First, let us calculate the normality of the final solution, from that we can calculate its molarity. We know the following information and we have to find the value of ${{N}_{2}}$:
\[\begin{align}
& {{N}_{1}}=3N \\
& {{V}_{1}}=5mL \\
& {{V}_{2}}=245mL+5mL \\
\end{align}\]
So, putting these in the formula and solving for the normality of the final solution, we get:
\[\begin{align}
& 3N\times 5mL={{N}_{2}}\times 250mL \\
& {{N}_{2}}=\dfrac{3\times 5}{250}N \\
& {{N}_{2}}=0.06N \\
\end{align}\]

So, the normality of the final solution is $0.06N$.

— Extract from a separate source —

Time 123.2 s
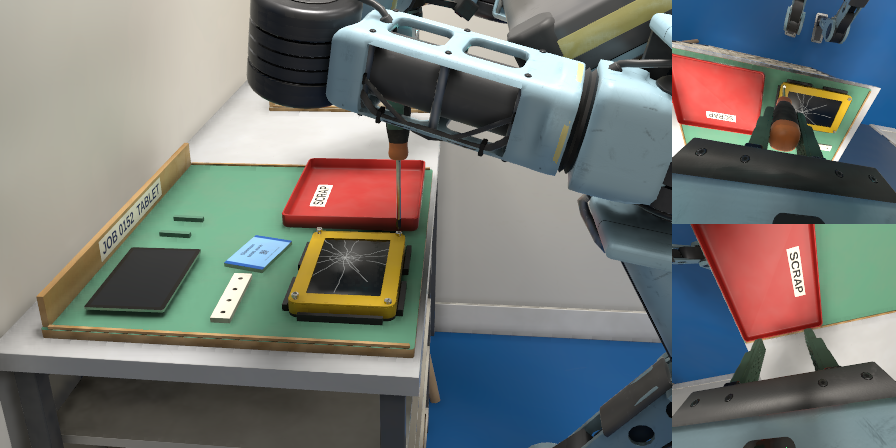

Now, to find the molarity of the solution, we first have to calculate the n-factor. Let us look at the chemical formula of the given compound i.e. ${{H}_{2}}S{{O}_{4}}$. We know that sulphuric acid is a dibasic acid. This means that it has 2 replaceable protons. So, the n-factor is 2 in this case. Now, let us put the values in the formula and find the molarity of the final solution.
\[\begin{align}
& N=n\times M \\
& 0.06N=2\times M \\
& M=\dfrac{0.06}{2}M \\
& M=0.03M \\
\end{align}\]

So, the molarity of the final solution is $0.03M$.

Note: We do not need to convert all the units to the SI units here since the millilitres are going to get cancelled anyway. Also, not that we have considered the volume of the final solution to be $250mL$ since we are adding $5mL$ of the original solution to $245mL$ of water; so, the total volume of the final solution will be $250mL$.